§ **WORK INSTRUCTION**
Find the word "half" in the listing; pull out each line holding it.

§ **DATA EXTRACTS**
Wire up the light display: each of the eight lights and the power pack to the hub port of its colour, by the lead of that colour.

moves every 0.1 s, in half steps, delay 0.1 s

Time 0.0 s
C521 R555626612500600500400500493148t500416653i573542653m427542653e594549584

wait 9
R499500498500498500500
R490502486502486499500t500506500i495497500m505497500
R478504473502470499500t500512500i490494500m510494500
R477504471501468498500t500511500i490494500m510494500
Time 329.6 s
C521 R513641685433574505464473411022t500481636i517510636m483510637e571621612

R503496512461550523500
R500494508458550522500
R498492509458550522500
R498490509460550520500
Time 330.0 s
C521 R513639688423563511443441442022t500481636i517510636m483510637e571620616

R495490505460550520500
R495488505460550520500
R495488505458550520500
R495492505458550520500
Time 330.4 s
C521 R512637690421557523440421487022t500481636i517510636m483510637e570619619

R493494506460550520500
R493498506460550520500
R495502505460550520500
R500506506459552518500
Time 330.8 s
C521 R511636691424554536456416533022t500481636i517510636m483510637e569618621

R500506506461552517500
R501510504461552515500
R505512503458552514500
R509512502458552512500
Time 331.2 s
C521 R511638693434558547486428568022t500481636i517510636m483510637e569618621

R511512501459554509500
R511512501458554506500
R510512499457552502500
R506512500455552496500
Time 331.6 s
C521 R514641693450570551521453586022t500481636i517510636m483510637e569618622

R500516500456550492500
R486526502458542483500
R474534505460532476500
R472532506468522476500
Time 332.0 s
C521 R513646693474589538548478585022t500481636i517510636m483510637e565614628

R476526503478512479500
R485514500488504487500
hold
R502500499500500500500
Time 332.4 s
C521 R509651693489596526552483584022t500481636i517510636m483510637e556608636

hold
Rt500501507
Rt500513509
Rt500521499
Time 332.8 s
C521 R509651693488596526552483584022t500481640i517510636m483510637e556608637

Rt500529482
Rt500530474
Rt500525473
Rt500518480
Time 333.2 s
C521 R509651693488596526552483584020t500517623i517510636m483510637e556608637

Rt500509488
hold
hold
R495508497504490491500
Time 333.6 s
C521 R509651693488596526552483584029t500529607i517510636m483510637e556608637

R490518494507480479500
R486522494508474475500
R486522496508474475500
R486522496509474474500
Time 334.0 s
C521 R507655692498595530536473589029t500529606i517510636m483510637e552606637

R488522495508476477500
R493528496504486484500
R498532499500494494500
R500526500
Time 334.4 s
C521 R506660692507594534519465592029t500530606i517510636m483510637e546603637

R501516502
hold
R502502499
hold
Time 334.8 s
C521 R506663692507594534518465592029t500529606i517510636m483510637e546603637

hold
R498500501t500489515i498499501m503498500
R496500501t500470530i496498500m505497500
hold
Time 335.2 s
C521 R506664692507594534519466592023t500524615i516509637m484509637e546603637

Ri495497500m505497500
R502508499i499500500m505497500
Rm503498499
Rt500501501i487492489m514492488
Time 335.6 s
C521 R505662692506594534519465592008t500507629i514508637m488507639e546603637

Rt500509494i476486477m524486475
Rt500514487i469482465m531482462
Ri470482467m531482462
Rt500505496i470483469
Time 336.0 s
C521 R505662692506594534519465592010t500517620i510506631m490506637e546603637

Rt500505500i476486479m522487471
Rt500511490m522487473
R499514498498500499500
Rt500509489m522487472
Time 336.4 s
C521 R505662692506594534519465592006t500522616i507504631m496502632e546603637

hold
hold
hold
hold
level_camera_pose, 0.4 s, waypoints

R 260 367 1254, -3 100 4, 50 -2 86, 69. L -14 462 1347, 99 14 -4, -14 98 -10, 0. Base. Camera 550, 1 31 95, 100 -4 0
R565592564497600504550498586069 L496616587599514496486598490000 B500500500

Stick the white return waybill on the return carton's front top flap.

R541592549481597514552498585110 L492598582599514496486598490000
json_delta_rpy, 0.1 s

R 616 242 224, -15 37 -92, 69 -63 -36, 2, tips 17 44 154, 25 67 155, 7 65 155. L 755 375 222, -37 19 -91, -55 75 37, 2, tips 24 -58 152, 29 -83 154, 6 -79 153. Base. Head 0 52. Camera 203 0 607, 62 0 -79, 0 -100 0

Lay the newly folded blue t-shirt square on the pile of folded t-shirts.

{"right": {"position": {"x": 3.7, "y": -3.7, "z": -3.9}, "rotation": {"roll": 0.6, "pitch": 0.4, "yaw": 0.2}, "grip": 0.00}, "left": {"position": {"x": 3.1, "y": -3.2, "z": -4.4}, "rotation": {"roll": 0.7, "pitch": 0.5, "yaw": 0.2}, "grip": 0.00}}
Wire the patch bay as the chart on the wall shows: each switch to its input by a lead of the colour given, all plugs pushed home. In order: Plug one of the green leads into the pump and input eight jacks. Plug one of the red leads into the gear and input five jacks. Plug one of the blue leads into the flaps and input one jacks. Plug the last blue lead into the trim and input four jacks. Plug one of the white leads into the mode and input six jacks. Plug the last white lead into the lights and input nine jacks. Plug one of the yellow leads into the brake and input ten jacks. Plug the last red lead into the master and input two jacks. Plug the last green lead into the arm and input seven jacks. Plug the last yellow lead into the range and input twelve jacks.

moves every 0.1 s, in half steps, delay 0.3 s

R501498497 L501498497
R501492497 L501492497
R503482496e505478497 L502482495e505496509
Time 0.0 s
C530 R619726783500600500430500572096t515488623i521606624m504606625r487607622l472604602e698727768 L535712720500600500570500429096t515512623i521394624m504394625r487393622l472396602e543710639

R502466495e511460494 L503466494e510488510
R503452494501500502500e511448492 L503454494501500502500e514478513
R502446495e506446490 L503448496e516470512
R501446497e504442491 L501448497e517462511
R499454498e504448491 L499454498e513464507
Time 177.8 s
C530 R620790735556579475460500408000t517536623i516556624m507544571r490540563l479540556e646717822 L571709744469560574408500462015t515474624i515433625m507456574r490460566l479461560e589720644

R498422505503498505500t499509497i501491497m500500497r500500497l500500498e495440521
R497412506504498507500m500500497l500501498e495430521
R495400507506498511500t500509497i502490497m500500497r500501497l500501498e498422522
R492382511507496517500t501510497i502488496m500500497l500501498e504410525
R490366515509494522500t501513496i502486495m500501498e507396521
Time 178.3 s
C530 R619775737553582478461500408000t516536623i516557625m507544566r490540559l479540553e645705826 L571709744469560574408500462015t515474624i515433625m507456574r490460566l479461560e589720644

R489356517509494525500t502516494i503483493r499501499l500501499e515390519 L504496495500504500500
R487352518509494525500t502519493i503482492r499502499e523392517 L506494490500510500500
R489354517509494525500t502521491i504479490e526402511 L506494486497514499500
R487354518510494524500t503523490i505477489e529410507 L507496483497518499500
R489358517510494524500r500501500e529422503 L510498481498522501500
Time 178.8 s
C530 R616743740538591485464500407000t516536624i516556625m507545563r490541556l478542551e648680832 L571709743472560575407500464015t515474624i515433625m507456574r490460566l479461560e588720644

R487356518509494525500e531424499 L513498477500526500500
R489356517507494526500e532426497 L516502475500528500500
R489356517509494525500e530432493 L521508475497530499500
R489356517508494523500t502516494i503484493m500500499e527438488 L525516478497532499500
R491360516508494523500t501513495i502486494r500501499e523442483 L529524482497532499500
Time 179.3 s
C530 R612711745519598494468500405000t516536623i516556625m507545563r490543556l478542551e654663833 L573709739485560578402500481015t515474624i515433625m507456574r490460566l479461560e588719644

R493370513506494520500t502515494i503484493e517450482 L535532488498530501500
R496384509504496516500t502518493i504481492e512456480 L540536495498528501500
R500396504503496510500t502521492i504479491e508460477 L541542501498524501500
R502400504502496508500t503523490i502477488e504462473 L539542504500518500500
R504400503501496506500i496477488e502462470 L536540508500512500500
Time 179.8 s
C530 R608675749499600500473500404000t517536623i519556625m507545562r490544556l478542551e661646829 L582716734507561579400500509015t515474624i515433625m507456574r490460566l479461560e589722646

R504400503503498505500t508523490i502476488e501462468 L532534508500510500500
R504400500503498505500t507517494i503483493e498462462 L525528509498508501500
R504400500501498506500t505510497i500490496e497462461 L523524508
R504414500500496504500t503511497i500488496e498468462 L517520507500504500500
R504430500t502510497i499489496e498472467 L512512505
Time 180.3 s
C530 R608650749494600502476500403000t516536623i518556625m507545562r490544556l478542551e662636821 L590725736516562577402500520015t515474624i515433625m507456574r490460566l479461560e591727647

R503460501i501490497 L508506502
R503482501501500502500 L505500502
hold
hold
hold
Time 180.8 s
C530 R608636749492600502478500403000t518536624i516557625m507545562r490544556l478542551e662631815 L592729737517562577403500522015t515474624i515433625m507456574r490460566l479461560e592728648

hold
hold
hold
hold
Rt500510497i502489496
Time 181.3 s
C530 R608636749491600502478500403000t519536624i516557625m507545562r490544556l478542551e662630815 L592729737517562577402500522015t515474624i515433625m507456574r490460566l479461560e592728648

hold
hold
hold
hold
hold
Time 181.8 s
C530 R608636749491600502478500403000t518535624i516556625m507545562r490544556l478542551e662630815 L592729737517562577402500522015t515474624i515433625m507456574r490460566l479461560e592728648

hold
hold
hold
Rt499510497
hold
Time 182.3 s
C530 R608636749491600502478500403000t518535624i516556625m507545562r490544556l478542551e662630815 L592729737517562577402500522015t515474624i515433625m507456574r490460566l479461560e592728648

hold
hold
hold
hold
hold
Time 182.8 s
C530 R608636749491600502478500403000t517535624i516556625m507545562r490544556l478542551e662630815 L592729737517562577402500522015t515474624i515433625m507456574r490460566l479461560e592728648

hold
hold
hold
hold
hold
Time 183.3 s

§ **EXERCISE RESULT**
moves every 0.1 s, in half steps, delay 0.1 s
moves every 0.1 s, in half steps, delay 0.3 s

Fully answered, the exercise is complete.